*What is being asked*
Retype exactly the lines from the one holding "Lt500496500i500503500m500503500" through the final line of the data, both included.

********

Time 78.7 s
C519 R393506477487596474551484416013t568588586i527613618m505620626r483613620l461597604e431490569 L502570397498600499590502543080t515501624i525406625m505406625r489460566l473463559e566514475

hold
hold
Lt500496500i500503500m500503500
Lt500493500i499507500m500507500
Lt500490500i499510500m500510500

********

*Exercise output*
Lt500496500i500503500m500503500
Lt500493500i499507500m500507500
Lt500490500i499510500m500510500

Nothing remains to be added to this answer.